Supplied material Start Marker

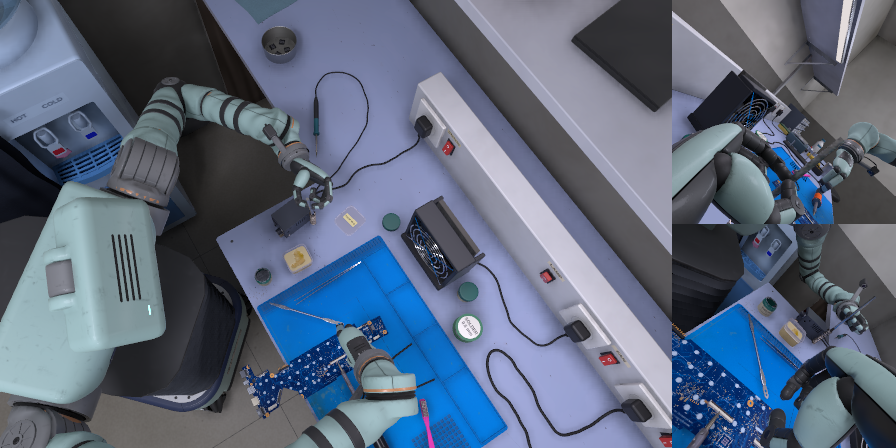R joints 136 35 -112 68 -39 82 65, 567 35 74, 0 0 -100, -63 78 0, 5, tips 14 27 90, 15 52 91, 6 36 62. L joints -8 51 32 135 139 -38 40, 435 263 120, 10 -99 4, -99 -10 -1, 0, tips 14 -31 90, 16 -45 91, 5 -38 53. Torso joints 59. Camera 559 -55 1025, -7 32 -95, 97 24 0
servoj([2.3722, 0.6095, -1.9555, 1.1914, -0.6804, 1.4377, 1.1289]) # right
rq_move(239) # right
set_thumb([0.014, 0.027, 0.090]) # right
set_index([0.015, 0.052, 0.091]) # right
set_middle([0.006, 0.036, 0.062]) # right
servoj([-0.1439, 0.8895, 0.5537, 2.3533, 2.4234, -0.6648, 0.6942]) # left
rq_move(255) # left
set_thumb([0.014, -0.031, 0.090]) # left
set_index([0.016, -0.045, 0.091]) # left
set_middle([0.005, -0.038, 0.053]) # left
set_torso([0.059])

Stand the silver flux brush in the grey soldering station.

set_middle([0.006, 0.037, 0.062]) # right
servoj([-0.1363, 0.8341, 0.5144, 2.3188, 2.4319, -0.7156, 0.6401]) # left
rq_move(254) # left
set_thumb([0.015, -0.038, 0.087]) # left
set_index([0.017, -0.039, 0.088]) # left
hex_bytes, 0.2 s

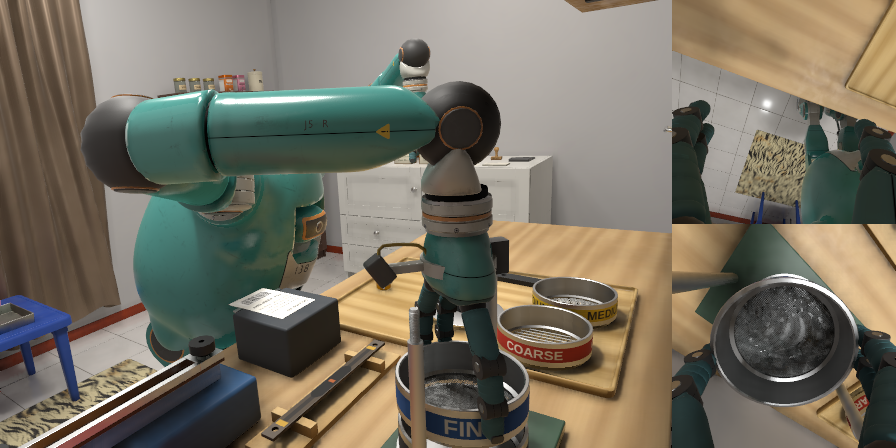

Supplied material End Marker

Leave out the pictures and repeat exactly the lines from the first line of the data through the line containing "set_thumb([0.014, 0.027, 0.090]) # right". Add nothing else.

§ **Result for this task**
R joints 136 35 -112 68 -39 82 65, 567 35 74, 0 0 -100, -63 78 0, 5, tips 14 27 90, 15 52 91, 6 36 62. L joints -8 51 32 135 139 -38 40, 435 263 120, 10 -99 4, -99 -10 -1, 0, tips 14 -31 90, 16 -45 91, 5 -38 53. Torso joints 59. Camera 559 -55 1025, -7 32 -95, 97 24 0
servoj([2.3722, 0.6095, -1.9555, 1.1914, -0.6804, 1.4377, 1.1289]) # right
rq_move(239) # right
set_thumb([0.014, 0.027, 0.090]) # right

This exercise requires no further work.